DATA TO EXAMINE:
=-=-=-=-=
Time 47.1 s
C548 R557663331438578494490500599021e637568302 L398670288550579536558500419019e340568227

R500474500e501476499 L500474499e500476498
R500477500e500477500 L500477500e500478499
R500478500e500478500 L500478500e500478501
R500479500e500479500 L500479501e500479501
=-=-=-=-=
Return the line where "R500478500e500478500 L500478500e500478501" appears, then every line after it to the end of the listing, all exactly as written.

R500478500e500478500 L500478500e500478501
R500479500e500479500 L500479501e500479501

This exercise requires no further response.